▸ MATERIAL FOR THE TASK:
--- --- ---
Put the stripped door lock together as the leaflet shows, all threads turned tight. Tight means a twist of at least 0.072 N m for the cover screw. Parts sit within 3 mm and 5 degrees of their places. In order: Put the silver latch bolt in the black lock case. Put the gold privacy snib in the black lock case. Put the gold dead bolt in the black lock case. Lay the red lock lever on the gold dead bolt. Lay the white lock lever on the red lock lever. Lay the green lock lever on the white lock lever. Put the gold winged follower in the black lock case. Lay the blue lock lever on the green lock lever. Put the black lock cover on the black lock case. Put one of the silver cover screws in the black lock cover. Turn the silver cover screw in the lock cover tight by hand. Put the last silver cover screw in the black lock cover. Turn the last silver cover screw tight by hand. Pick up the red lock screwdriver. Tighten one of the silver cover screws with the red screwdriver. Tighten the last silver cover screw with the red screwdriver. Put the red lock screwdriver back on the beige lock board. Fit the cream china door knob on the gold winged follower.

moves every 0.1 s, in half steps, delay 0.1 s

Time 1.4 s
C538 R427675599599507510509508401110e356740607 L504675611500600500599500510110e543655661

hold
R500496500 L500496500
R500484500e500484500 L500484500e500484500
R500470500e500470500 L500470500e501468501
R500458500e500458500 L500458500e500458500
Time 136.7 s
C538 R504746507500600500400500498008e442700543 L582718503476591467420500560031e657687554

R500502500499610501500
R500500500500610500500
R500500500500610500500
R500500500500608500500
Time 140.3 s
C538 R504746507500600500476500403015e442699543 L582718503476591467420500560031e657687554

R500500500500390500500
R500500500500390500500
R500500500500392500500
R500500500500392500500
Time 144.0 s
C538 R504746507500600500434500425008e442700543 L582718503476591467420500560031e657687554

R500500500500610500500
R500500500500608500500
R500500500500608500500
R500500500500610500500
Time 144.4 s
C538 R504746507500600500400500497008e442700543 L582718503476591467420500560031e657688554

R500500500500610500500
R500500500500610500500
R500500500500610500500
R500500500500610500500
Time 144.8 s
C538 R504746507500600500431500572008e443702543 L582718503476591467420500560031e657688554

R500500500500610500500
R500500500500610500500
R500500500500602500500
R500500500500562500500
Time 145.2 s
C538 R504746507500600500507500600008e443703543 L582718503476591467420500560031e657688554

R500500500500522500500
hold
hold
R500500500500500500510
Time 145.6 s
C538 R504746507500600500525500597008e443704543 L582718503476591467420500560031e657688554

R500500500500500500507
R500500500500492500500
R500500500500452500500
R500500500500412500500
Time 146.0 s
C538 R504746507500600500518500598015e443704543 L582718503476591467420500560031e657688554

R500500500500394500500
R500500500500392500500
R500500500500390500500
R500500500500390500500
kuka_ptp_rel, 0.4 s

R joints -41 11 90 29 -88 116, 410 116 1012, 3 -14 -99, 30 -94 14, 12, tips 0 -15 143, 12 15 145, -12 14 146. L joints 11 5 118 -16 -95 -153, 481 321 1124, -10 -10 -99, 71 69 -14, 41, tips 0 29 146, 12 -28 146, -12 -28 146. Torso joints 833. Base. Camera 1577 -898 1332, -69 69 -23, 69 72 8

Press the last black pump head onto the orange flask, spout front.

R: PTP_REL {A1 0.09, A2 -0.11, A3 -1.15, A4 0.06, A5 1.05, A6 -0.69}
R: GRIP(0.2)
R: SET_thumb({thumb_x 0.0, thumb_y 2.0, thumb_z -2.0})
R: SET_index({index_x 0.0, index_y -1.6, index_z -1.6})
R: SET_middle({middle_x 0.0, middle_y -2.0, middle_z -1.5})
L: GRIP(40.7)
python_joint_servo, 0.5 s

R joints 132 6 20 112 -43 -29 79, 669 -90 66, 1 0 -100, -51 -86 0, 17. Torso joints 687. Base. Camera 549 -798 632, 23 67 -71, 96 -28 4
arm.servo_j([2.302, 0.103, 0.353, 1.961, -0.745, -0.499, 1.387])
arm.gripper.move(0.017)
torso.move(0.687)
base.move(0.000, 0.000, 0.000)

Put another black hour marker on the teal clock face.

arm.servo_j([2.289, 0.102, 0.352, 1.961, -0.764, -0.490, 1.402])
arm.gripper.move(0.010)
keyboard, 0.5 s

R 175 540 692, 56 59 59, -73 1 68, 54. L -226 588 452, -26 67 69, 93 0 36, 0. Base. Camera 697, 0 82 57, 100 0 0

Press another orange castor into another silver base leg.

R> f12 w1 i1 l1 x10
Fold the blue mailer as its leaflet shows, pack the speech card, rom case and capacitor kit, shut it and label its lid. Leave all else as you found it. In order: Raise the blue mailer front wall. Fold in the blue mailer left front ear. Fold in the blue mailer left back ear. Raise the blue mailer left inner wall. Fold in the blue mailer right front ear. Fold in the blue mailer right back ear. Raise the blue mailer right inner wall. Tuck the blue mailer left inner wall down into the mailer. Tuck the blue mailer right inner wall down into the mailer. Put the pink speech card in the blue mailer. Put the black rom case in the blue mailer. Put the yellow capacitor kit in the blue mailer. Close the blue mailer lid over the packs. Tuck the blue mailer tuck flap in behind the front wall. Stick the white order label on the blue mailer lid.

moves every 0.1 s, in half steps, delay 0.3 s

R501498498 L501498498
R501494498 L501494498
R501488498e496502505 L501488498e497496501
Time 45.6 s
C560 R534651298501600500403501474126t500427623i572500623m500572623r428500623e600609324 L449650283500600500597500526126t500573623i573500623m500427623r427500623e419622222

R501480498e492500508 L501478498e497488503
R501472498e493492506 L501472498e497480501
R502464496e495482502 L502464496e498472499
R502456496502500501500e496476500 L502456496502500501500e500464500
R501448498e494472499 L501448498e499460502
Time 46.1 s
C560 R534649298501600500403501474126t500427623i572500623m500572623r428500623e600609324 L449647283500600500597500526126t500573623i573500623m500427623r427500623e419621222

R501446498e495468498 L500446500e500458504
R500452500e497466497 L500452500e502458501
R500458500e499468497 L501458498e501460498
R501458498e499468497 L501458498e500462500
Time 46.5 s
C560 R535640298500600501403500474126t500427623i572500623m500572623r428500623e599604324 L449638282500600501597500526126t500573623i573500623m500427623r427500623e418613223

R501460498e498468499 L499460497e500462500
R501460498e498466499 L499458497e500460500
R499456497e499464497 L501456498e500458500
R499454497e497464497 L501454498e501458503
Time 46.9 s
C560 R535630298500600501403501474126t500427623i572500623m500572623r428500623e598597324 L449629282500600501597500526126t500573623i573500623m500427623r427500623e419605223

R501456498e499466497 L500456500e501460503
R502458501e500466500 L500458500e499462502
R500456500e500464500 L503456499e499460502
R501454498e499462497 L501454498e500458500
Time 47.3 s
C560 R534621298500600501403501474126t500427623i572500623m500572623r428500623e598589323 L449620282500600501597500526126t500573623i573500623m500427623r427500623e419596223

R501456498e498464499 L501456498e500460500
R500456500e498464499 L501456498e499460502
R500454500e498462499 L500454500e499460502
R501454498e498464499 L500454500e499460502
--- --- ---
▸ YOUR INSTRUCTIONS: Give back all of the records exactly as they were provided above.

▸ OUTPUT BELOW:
Put the stripped door lock together as the leaflet shows, all threads turned tight. Tight means a twist of at least 0.072 N m for the cover screw. Parts sit within 3 mm and 5 degrees of their places. In order: Put the silver latch bolt in the black lock case. Put the gold privacy snib in the black lock case. Put the gold dead bolt in the black lock case. Lay the red lock lever on the gold dead bolt. Lay the white lock lever on the red lock lever. Lay the green lock lever on the white lock lever. Put the gold winged follower in the black lock case. Lay the blue lock lever on the green lock lever. Put the black lock cover on the black lock case. Put one of the silver cover screws in the black lock cover. Turn the silver cover screw in the lock cover tight by hand. Put the last silver cover screw in the black lock cover. Turn the last silver cover screw tight by hand. Pick up the red lock screwdriver. Tighten one of the silver cover screws with the red screwdriver. Tighten the last silver cover screw with the red screwdriver. Put the red lock screwdriver back on the beige lock board. Fit the cream china door knob on the gold winged follower.

moves every 0.1 s, in half steps, delay 0.1 s

Time 1.4 s
C538 R427675599599507510509508401110e356740607 L504675611500600500599500510110e543655661

hold
R500496500 L500496500
R500484500e500484500 L500484500e500484500
R500470500e500470500 L500470500e501468501
R500458500e500458500 L500458500e500458500
Time 136.7 s
C538 R504746507500600500400500498008e442700543 L582718503476591467420500560031e657687554

R500502500499610501500
R500500500500610500500
R500500500500610500500
R500500500500608500500
Time 140.3 s
C538 R504746507500600500476500403015e442699543 L582718503476591467420500560031e657687554

R500500500500390500500
R500500500500390500500
R500500500500392500500
R500500500500392500500
Time 144.0 s
C538 R504746507500600500434500425008e442700543 L582718503476591467420500560031e657687554

R500500500500610500500
R500500500500608500500
R500500500500608500500
R500500500500610500500
Time 144.4 s
C538 R504746507500600500400500497008e442700543 L582718503476591467420500560031e657688554

R500500500500610500500
R500500500500610500500
R500500500500610500500
R500500500500610500500
Time 144.8 s
C538 R504746507500600500431500572008e443702543 L582718503476591467420500560031e657688554

R500500500500610500500
R500500500500610500500
R500500500500602500500
R500500500500562500500
Time 145.2 s
C538 R504746507500600500507500600008e443703543 L582718503476591467420500560031e657688554

R500500500500522500500
hold
hold
R500500500500500500510
Time 145.6 s
C538 R504746507500600500525500597008e443704543 L582718503476591467420500560031e657688554

R500500500500500500507
R500500500500492500500
R500500500500452500500
R500500500500412500500
Time 146.0 s
C538 R504746507500600500518500598015e443704543 L582718503476591467420500560031e657688554

R500500500500394500500
R500500500500392500500
R500500500500390500500
R500500500500390500500
kuka_ptp_rel, 0.4 s

R joints -41 11 90 29 -88 116, 410 116 1012, 3 -14 -99, 30 -94 14, 12, tips 0 -15 143, 12 15 145, -12 14 146. L joints 11 5 118 -16 -95 -153, 481 321 1124, -10 -10 -99, 71 69 -14, 41, tips 0 29 146, 12 -28 146, -12 -28 146. Torso joints 833. Base. Camera 1577 -898 1332, -69 69 -23, 69 72 8

Press the last black pump head onto the orange flask, spout front.

R: PTP_REL {A1 0.09, A2 -0.11, A3 -1.15, A4 0.06, A5 1.05, A6 -0.69}
R: GRIP(0.2)
R: SET_thumb({thumb_x 0.0, thumb_y 2.0, thumb_z -2.0})
R: SET_index({index_x 0.0, index_y -1.6, index_z -1.6})
R: SET_middle({middle_x 0.0, middle_y -2.0, middle_z -1.5})
L: GRIP(40.7)
python_joint_servo, 0.5 s

R joints 132 6 20 112 -43 -29 79, 669 -90 66, 1 0 -100, -51 -86 0, 17. Torso joints 687. Base. Camera 549 -798 632, 23 67 -71, 96 -28 4
arm.servo_j([2.302, 0.103, 0.353, 1.961, -0.745, -0.499, 1.387])
arm.gripper.move(0.017)
torso.move(0.687)
base.move(0.000, 0.000, 0.000)

Put another black hour marker on the teal clock face.

arm.servo_j([2.289, 0.102, 0.352, 1.961, -0.764, -0.490, 1.402])
arm.gripper.move(0.010)
keyboard, 0.5 s

R 175 540 692, 56 59 59, -73 1 68, 54. L -226 588 452, -26 67 69, 93 0 36, 0. Base. Camera 697, 0 82 57, 100 0 0

Press another orange castor into another silver base leg.

R> f12 w1 i1 l1 x10
Fold the blue mailer as its leaflet shows, pack the speech card, rom case and capacitor kit, shut it and label its lid. Leave all else as you found it. In order: Raise the blue mailer front wall. Fold in the blue mailer left front ear. Fold in the blue mailer left back ear. Raise the blue mailer left inner wall. Fold in the blue mailer right front ear. Fold in the blue mailer right back ear. Raise the blue mailer right inner wall. Tuck the blue mailer left inner wall down into the mailer. Tuck the blue mailer right inner wall down into the mailer. Put the pink speech card in the blue mailer. Put the black rom case in the blue mailer. Put the yellow capacitor kit in the blue mailer. Close the blue mailer lid over the packs. Tuck the blue mailer tuck flap in behind the front wall. Stick the white order label on the blue mailer lid.

moves every 0.1 s, in half steps, delay 0.3 s

R501498498 L501498498
R501494498 L501494498
R501488498e496502505 L501488498e497496501
Time 45.6 s
C560 R534651298501600500403501474126t500427623i572500623m500572623r428500623e600609324 L449650283500600500597500526126t500573623i573500623m500427623r427500623e419622222

R501480498e492500508 L501478498e497488503
R501472498e493492506 L501472498e497480501
R502464496e495482502 L502464496e498472499
R502456496502500501500e496476500 L502456496502500501500e500464500
R501448498e494472499 L501448498e499460502
Time 46.1 s
C560 R534649298501600500403501474126t500427623i572500623m500572623r428500623e600609324 L449647283500600500597500526126t500573623i573500623m500427623r427500623e419621222

R501446498e495468498 L500446500e500458504
R500452500e497466497 L500452500e502458501
R500458500e499468497 L501458498e501460498
R501458498e499468497 L501458498e500462500
Time 46.5 s
C560 R535640298500600501403500474126t500427623i572500623m500572623r428500623e599604324 L449638282500600501597500526126t500573623i573500623m500427623r427500623e418613223

R501460498e498468499 L499460497e500462500
R501460498e498466499 L499458497e500460500
R499456497e499464497 L501456498e500458500
R499454497e497464497 L501454498e501458503
Time 46.9 s
C560 R535630298500600501403501474126t500427623i572500623m500572623r428500623e598597324 L449629282500600501597500526126t500573623i573500623m500427623r427500623e419605223

R501456498e499466497 L500456500e501460503
R502458501e500466500 L500458500e499462502
R500456500e500464500 L503456499e499460502
R501454498e499462497 L501454498e500458500
Time 47.3 s
C560 R534621298500600501403501474126t500427623i572500623m500572623r428500623e598589323 L449620282500600501597500526126t500573623i573500623m500427623r427500623e419596223

R501456498e498464499 L501456498e500460500
R500456500e498464499 L501456498e499460502
R500454500e498462499 L500454500e499460502
R501454498e498464499 L500454500e499460502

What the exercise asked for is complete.